Veterinarians are the Other family doctor, working on the family members who are perhaps the most loyal, trusting, and giving to us.  On any given day, the office phone will ring:   Our lab just had puppies–8 of them!–and they all need shots.   My old collie is having trouble walking. I just lost my wife to cancer and I’m worried Sallie might have cancer too.  We recently had a baby and our normally friendly dog has become aggressive–what should we do?  I’m a 3rd grade teacher at the school down the road, our class pet (hamster) is not eating and I have 25 students who are very concerned.  I was mowing the lawn and came across a nest of baby bunnies that I “rescued” –what do I do with them?   My parakeet caught her wing in the cage.  It’s time, Doc: we need to come in to put Chipper down.

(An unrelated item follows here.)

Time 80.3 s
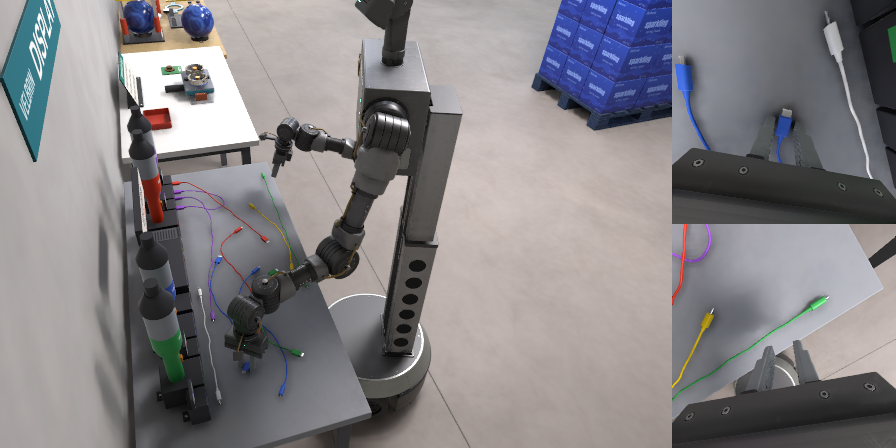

Bob didn’t become a veterinarian because of the prestige or glamor.  He grew up on a farm with horses, dogs and cats and learned that these creatures had something to teach us.  He thought we owed them something back because of the companionship and joy they bring so willingly to us.  Over the years, we have had cats, dogs, hamsters, horses, donkeys, chickens, a guinea pig, doves, finches, fish, and even a hedgehog.  I drew the line at reptiles.  Our kids have seen puppies being born and have witnessed the end of life for many of our pets.  We know the emotional bond that you can share with even the smallest of critters.  He often cries along with families during a particularly tough euthanasia.  He doesn’t mind giving advice or help to people and animals who need it.   Vets are some of the most upstanding and gentle people I know–in any field.  While sometimes it is an inconvenience to take an emergency call during a family event, it’s easy to put ourselves in the caller’s shoes and brush aside our selfish wish for an undisturbed night’s sleep.

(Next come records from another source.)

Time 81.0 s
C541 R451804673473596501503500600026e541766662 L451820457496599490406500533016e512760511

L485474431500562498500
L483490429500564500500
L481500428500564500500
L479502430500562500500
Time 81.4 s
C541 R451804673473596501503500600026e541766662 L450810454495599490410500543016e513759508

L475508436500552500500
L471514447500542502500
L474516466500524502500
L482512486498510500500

It’s an honor to be called on during the critical moments in someone’s family.  The little Yorkie never saw it coming last night, and bless them, neither did her owners.  We all went to bed last night with our hearts heavy for the grief they were feeling and the empty space the loss will bring to their home.   Despite the risks we took getting into this profession, at the end of a day like yesterday, it’s been a privilege.